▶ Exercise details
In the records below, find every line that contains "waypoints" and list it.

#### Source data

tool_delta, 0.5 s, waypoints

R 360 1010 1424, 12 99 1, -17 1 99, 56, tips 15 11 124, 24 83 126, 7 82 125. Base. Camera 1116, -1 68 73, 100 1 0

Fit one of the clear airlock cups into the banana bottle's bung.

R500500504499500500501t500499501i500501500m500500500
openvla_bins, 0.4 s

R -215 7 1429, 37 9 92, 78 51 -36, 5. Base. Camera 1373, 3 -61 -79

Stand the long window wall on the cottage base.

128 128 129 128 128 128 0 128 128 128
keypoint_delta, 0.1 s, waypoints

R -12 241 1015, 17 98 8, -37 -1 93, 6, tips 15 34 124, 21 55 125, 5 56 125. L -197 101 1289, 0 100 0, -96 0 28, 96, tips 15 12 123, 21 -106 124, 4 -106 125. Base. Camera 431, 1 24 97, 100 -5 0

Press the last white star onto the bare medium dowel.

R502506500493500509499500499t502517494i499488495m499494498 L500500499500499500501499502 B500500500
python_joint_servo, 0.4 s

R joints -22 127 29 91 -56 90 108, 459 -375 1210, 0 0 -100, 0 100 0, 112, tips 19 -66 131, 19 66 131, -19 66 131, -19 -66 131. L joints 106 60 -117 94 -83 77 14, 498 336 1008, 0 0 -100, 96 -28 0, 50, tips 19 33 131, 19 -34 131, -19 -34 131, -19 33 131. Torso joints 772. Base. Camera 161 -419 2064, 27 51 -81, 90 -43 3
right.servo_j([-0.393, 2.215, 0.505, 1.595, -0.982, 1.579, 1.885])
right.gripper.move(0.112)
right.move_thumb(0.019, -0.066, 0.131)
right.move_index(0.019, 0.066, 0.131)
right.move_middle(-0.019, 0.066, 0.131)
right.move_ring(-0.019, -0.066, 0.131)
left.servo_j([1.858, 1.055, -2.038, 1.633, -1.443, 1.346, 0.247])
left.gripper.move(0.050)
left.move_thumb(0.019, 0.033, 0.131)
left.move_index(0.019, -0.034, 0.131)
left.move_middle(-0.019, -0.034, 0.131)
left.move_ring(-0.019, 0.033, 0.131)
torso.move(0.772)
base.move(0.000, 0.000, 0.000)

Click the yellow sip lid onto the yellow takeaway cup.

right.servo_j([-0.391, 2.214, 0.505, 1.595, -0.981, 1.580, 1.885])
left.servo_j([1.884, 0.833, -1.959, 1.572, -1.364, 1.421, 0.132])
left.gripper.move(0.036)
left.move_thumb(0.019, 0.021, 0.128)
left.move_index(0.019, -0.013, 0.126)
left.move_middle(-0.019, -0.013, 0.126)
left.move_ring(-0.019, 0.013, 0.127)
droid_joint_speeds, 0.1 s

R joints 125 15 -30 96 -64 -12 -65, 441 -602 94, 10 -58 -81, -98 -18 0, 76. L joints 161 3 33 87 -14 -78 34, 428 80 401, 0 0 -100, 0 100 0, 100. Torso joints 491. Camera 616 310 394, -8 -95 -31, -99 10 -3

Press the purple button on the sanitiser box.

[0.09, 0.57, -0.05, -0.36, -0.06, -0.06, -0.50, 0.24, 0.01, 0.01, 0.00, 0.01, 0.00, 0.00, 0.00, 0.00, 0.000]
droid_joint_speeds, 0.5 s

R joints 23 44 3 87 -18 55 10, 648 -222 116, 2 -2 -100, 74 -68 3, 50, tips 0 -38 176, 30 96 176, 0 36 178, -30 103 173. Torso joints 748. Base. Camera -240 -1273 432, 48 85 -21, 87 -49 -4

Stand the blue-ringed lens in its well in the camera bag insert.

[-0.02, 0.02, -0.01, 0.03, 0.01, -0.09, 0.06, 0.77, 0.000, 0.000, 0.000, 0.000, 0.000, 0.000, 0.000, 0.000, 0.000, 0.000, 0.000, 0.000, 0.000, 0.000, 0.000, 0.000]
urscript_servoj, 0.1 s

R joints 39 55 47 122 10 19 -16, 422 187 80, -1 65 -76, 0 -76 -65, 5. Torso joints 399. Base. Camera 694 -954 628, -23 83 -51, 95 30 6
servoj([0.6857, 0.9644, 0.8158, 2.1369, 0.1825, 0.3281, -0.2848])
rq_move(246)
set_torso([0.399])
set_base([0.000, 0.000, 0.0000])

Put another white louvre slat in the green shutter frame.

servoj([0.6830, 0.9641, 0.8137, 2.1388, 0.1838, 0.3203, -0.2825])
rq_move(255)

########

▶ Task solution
tool_delta, 0.5 s, waypoints
keypoint_delta, 0.1 s, waypoints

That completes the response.